This method has advantages and drawbacks. Pros are:

* The search string can contain blanks and wrap across lines
* Upper or lower case characters are treated equal
* Word hyphenation at line ends is detected and resolved
* Return may also be a list of :ref:`Quad` objects to precisely locate text that is **not parallel** to either axis -- using :ref:`Quad` output is also recommended, when page rotation is not zero.

But you also have other options::

 import sys
 import pymupdf

 def mark_word(page, text):
     """Underline each word that contains 'text'.
     """
     found = 0
     wlist = page.get_text("words", delimiters=None)  # make the word list
     for w in wlist:  # scan through all words on page
         if text in w[4]:  # w[4] is the word's string
             found += 1  # count
             r = pymupdf.Rect(w[:4])  # make rect from word bbox
             page.add_underline_annot(r)  # underline
     return found

 fname = sys.argv[1]  # filename
 text = sys.argv[2]  # search string
 doc = pymupdf.open(fname)

 print(f"underlining words containing '{word}' in document '{doc.name}'")

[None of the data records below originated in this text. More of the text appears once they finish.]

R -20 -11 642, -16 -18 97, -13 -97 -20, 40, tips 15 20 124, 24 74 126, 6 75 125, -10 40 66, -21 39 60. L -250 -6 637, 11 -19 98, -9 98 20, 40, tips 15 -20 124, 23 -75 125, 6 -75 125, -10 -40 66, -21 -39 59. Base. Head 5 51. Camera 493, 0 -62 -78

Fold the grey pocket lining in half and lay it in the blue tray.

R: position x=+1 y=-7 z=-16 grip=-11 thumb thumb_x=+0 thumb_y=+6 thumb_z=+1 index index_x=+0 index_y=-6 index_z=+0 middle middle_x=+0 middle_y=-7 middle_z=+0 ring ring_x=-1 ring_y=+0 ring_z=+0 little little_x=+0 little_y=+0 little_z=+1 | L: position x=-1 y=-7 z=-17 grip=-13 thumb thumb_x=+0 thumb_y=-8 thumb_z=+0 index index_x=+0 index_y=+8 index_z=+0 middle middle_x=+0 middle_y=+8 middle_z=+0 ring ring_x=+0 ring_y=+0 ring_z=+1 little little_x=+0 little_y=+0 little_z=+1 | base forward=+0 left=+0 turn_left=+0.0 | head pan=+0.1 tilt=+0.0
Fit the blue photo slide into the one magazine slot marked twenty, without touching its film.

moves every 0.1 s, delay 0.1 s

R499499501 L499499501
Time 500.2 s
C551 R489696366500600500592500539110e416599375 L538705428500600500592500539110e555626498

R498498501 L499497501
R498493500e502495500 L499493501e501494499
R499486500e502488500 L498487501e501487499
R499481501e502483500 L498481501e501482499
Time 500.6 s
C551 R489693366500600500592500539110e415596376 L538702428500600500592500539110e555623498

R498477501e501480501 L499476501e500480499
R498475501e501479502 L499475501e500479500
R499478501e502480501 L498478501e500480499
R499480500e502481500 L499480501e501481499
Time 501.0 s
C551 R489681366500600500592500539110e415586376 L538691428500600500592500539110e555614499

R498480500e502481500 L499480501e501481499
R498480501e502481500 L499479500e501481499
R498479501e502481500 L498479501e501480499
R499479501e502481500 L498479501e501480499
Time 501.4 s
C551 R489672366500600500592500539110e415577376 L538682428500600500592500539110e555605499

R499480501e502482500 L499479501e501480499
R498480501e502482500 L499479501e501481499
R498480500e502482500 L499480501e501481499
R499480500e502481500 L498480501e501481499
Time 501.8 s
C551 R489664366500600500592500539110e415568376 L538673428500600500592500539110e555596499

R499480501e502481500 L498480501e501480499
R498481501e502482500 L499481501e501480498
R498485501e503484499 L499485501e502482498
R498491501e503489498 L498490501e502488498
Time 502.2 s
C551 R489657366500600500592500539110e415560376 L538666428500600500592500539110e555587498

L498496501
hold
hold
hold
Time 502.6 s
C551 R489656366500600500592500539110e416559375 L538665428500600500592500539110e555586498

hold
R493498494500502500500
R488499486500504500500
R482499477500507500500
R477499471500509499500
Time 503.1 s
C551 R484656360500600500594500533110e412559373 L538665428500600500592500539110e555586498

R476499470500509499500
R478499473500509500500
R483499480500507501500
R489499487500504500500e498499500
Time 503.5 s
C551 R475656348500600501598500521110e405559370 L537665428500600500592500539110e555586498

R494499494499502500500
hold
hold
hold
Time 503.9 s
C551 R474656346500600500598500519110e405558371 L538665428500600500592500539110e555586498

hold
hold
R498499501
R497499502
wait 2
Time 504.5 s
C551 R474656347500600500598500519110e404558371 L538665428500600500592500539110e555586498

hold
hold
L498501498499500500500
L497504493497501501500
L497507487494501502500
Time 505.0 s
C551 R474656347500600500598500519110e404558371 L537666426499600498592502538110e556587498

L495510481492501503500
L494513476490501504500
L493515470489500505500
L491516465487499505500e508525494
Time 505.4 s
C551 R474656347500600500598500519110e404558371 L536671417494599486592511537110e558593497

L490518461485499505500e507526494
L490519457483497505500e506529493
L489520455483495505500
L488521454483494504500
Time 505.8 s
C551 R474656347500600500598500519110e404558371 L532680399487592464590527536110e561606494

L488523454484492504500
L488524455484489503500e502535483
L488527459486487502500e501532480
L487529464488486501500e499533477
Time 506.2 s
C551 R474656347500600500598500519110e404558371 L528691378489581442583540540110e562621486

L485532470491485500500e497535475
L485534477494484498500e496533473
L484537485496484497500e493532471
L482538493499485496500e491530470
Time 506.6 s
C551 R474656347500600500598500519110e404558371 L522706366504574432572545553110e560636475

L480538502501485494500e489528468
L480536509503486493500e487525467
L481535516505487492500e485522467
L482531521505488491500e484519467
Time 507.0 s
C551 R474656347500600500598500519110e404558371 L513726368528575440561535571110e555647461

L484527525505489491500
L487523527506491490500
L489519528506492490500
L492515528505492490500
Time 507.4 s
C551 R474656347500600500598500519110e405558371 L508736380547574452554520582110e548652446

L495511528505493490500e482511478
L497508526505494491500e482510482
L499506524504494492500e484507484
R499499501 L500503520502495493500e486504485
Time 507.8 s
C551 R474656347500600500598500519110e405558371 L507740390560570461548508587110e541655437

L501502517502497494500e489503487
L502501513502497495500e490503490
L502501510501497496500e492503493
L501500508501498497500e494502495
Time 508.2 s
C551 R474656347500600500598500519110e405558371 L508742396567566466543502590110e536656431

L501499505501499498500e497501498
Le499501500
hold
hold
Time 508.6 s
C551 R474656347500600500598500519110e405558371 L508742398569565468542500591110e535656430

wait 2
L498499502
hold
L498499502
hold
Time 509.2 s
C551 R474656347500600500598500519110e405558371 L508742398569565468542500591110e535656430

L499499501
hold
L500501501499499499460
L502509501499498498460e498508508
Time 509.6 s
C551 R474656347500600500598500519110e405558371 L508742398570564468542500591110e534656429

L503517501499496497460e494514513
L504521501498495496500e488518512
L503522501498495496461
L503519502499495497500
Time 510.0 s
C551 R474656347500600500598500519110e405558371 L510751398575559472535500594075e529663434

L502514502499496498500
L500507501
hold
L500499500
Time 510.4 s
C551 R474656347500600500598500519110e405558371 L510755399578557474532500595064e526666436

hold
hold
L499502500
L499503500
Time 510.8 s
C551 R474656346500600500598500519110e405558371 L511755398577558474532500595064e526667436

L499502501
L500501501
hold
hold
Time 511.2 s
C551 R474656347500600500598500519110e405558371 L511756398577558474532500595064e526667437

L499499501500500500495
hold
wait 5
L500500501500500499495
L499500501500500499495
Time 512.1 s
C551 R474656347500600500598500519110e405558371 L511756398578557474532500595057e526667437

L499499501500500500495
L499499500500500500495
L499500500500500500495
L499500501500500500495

 new_doc = False  # indicator if anything found at all

 for page in doc:  # scan through the pages
     found = mark_word(page, text)  # mark the page's words
     if found:  # if anything found ...
         new_doc = True
         print(f"found '{text}' {found} times on page {page.number + 1}")

 if new_doc:
     doc.save("marked-" + doc.name)

This script uses `Page.get_text("words")` to look for a string, handed in via cli parameter. This method separates a page's text into "words" using white spaces as delimiters. Further remarks:

* If found, the **complete word containing the string** is marked (underlined) -- not only the search string.
* The search string may **not contain word delimiters**. By default, word delimiters are white spaces and the non-breaking space `chr(0xA0)`. If you use extra delimiting characters like `page.get_text("words", delimiters="./,")` then none of these characters should be included in your search string either.
* As shown here, upper / lower cases are **respected**. But this can be changed by using the string method *lower()* (or even regular expressions) in function *mark_word*.
* There is **no upper limit**: all occurrences will be detected.
* You can use **anything** to mark the word: 'Underline', 'Highlight', 'StrikeThrough' or 'Square' annotations, etc.
* Here is an example snippet of a page of this manual, where "MuPDF" has been used as the search string. Note that all strings **containing "MuPDF"** have been completely underlined (not just the search string).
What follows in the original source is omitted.